Home > Security Bulletins > S2-053

Summary

A possible Remote Code Execution attack when using an unintentional expression in Freemarker tag instead of string literals

Who should read this

All Struts 2 developers and users

Impact of vulnerability

A RCE attack is possible when developer is using wrong construction in Freemarker tags

Maximum security rating

Moderate

Recommendation

Upgrade to Struts 2.5.12 or Struts 2.3.34

Affected Software

Struts 2.0.1 - Struts 2.3.33, Struts 2.5 - Struts 2.5.10

Reporter

Lupin <lupin1314 at gmail dot com> - jd.com security team

David Greene <david at trumpetx dot com>

Roland McIntosh <struts at rgm dot nu>

CVE Identifier

CVE-2017-12611

Problem

When using expression literals or forcing expression in Freemarker tags (see example below) and using request values can lead to RCE attack.

<@s.hidden name="redirectUri" value=redirectUri />
<@s.hidden name="redirectUri" value="${redirectUri}" />
<@s.hidden name="${redirectUri}"/>

In both cases a writable property is used in the value attribute and in both cases this is threatened as an expression by Freemarker.
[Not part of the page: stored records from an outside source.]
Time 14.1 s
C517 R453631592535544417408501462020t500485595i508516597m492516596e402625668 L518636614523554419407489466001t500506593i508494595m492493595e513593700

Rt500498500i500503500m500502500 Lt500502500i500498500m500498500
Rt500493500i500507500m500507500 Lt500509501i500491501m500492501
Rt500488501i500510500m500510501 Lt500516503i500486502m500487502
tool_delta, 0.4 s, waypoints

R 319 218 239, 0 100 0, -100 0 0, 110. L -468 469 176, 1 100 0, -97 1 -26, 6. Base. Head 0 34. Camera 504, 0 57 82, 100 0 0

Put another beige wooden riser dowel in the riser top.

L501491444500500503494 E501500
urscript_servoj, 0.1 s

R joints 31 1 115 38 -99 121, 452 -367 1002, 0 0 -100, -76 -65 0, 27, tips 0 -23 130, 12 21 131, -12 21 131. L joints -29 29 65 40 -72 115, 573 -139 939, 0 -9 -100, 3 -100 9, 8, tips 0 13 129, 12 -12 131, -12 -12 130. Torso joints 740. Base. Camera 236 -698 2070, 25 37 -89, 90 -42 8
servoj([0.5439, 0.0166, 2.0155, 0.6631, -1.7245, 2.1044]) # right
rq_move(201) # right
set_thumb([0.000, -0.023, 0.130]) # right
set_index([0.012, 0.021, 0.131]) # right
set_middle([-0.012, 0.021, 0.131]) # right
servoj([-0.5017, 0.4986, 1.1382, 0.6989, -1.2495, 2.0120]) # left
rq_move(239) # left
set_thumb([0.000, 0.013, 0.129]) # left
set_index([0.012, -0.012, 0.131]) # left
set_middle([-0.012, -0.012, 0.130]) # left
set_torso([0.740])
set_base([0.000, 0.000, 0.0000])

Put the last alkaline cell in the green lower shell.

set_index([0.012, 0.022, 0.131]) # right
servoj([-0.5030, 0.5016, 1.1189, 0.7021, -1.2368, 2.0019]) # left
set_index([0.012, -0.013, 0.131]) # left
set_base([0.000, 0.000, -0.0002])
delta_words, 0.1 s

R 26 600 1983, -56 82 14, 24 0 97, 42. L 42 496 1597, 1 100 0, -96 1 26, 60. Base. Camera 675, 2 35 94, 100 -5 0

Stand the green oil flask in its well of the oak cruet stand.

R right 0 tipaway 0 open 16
Please be aware that using Struts expression evaluation style is safe:

<@s.hidden name="redirectUri" value="%{redirectUri}" />
<@s.hidden name="%{redirectUri}"/>

Solution

Do not use such constructions in your code or use read-only properties to initialise the value attribute (property with getter only). You can upgrade to Apache Struts version 2.5.12 or 2.3.34 which contain more restricted Freemarker configuration but removing vulnerable constructions is preferable.

Backward compatibility

No backward incompatibility issues are expected.

Workaround

Inspect your code and remove vulnerable constructions.